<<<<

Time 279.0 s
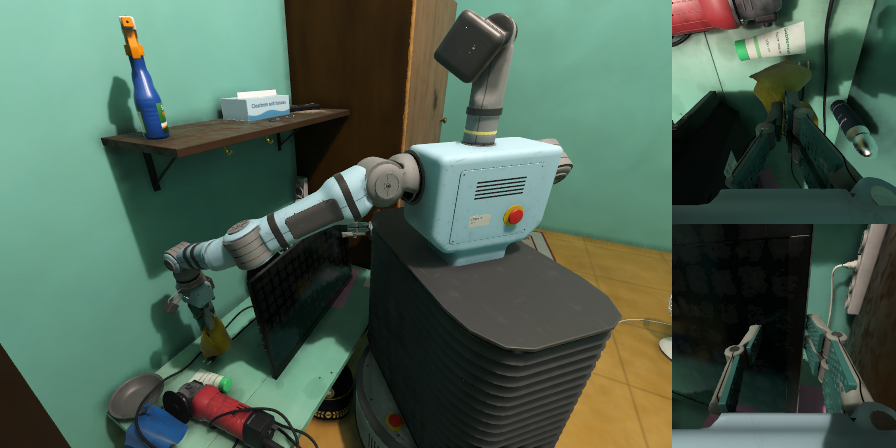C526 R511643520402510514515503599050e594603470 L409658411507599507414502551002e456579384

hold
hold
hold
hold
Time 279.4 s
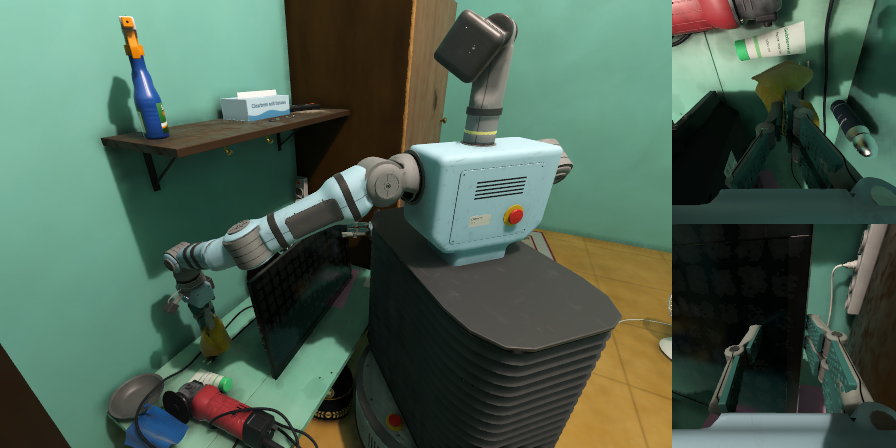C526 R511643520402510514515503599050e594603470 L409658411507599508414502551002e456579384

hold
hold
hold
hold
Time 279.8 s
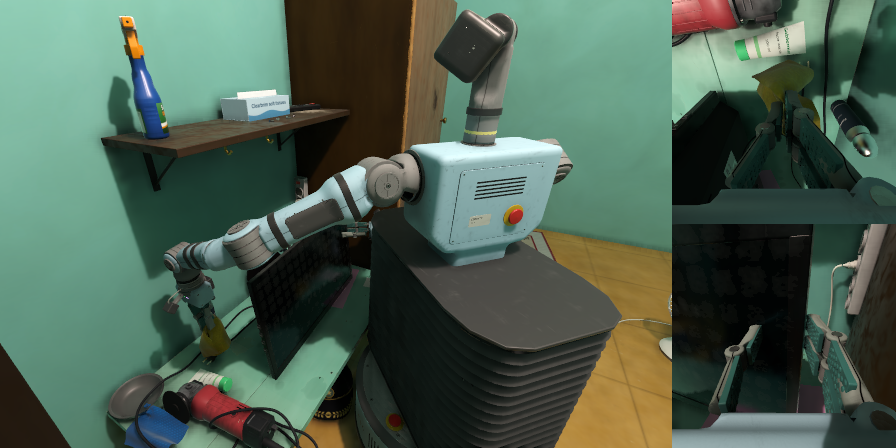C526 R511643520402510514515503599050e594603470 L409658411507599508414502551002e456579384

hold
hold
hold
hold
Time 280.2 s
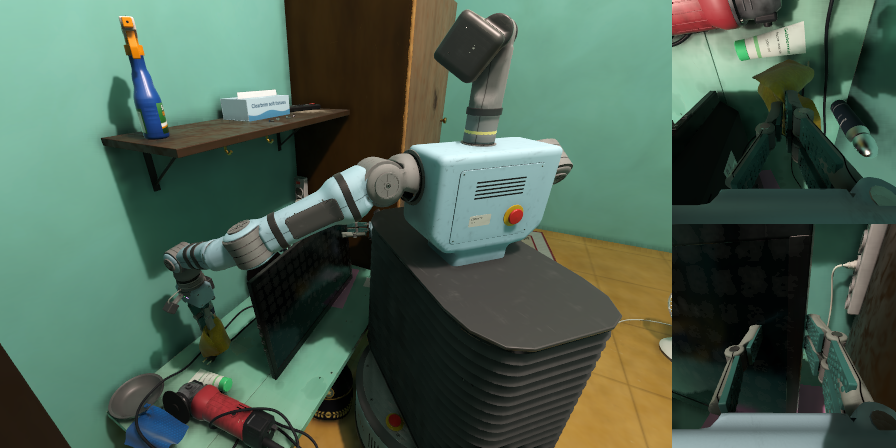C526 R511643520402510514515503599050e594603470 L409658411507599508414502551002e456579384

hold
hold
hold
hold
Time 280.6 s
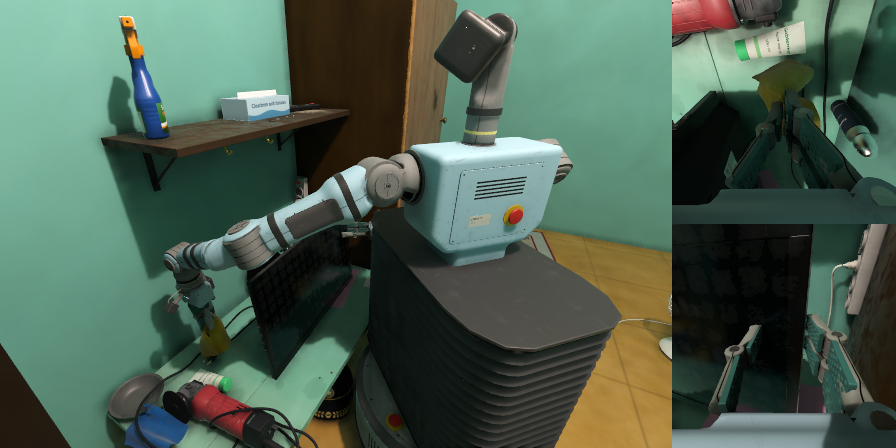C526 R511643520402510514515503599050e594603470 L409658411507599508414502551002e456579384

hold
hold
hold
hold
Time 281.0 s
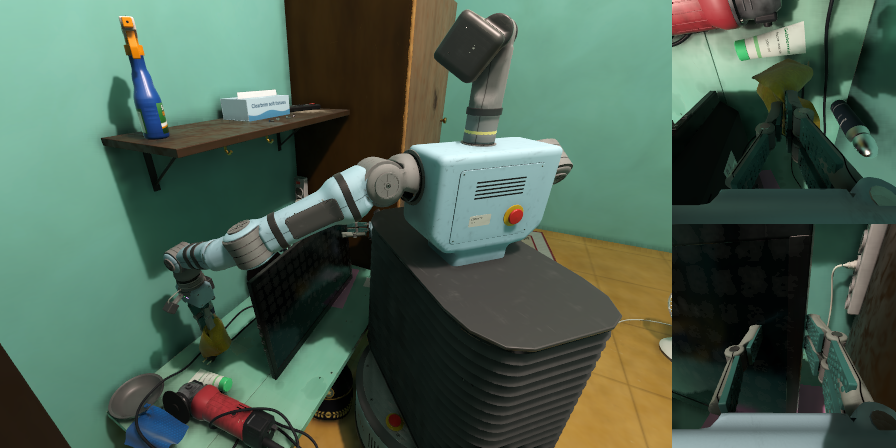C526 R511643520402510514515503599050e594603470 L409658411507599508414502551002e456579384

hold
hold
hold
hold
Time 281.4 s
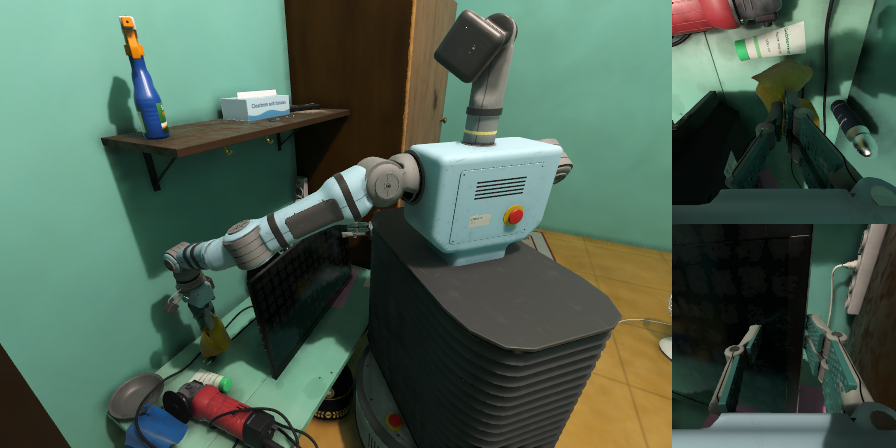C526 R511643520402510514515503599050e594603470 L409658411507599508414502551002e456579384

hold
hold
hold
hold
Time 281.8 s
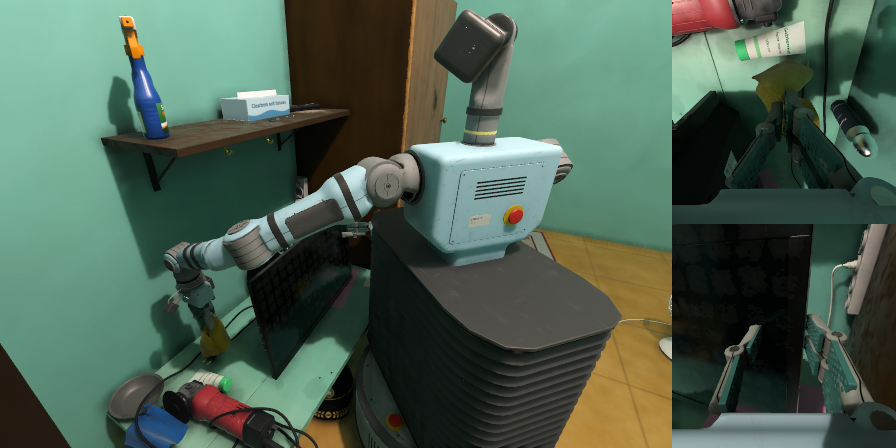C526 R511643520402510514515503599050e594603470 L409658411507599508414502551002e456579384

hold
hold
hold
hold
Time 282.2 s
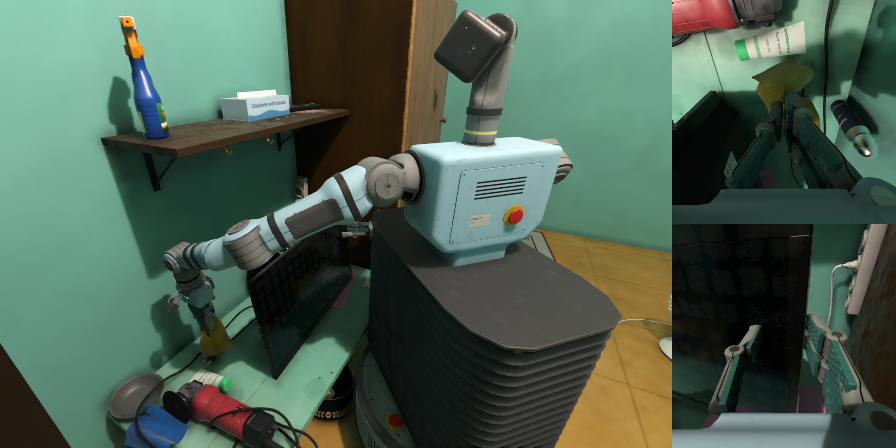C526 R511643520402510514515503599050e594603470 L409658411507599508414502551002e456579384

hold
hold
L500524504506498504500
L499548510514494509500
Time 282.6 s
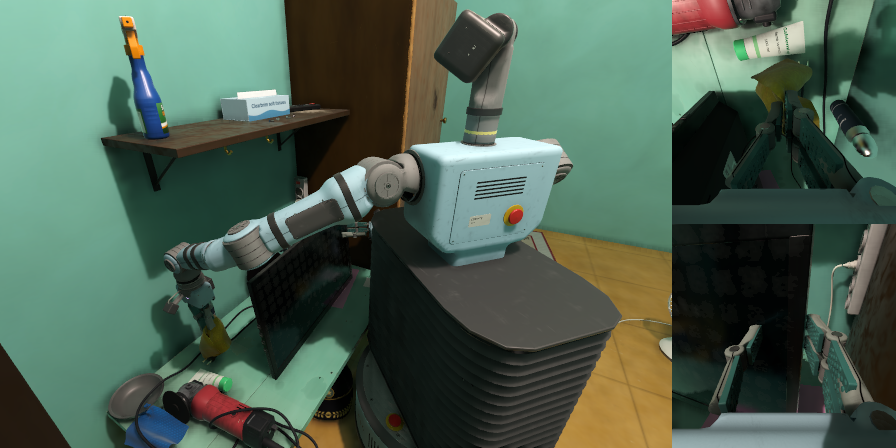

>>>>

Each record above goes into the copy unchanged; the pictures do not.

Time 279.0 s
C526 R511643520402510514515503599050e594603470 L409658411507599507414502551002e456579384

hold
hold
hold
hold
Time 279.4 s
C526 R511643520402510514515503599050e594603470 L409658411507599508414502551002e456579384

hold
hold
hold
hold
Time 279.8 s
C526 R511643520402510514515503599050e594603470 L409658411507599508414502551002e456579384

hold
hold
hold
hold
Time 280.2 s
C526 R511643520402510514515503599050e594603470 L409658411507599508414502551002e456579384

hold
hold
hold
hold
Time 280.6 s
C526 R511643520402510514515503599050e594603470 L409658411507599508414502551002e456579384

hold
hold
hold
hold
Time 281.0 s
C526 R511643520402510514515503599050e594603470 L409658411507599508414502551002e456579384

hold
hold
hold
hold
Time 281.4 s
C526 R511643520402510514515503599050e594603470 L409658411507599508414502551002e456579384

hold
hold
hold
hold
Time 281.8 s
C526 R511643520402510514515503599050e594603470 L409658411507599508414502551002e456579384

hold
hold
hold
hold
Time 282.2 s
C526 R511643520402510514515503599050e594603470 L409658411507599508414502551002e456579384

hold
hold
L500524504506498504500
L499548510514494509500
Time 282.6 s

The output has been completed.